Desde que foi anunciado o fim das Autorizações de Residência para Atividade de Investimento (ARI), a 16 de fevereiro, e até ao final de abril, foram cancelados projetos de turismo residencial no valor de 800 milhões de euros que teriam um impacto de 4,8 mil milhões de euros na economia do país. Os dados da APR, divulgados ao Dinheiro Vivo, indicam que pelo caminho ficam 500 milhões de euros em impostos que o Estado poderia arrecadar e 2090 postos de trabalho que não serão criados.

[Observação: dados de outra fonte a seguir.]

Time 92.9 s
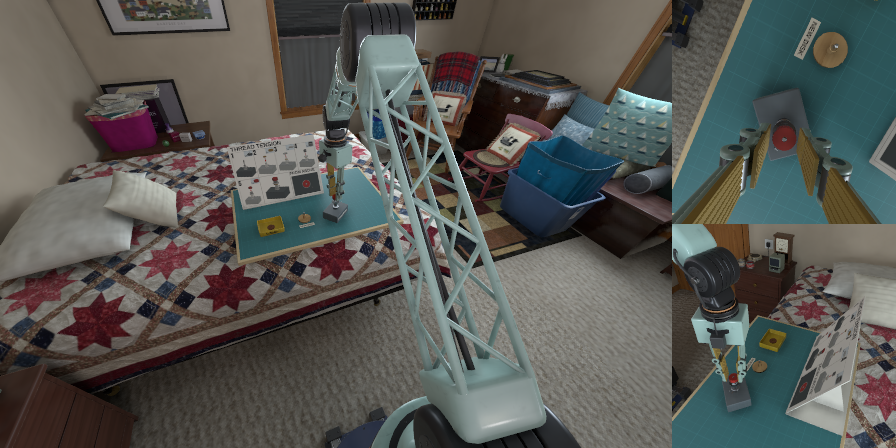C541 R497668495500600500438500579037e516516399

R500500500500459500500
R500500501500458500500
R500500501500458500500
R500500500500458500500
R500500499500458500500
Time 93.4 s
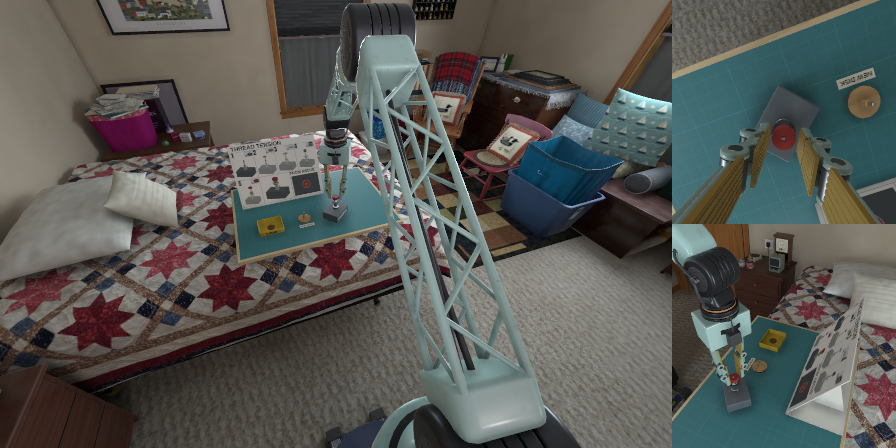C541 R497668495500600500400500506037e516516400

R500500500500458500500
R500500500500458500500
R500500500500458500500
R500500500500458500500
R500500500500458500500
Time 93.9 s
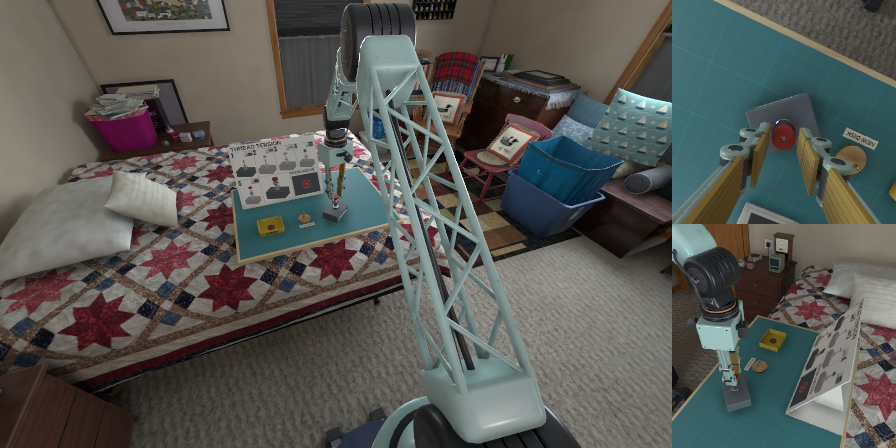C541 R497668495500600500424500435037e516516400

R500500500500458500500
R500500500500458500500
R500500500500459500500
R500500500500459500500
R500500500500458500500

O impacto será sentido tanto nas regiões turísticas como no interior. Alcácer do Sal, Amarante, Beja, Castro Marim, Évora, Faro, Grândola, Lagos, Óbidos, Portimão, Reguengos de Monsaraz, Sagres, Salir, Santiago do Cacém, Sines, Tavira, Troia, Vila Real de Santo António e Vila Viçosa são algumas das regiões que viram os projetos travados no seguimento do anúncio do governo. Pedro Fontainhas esclarece que estes dados se referem apenas aos 27 associados da APR, estimando, por isso, que o verdadeiro impacto no país seja superior a estes cálculos.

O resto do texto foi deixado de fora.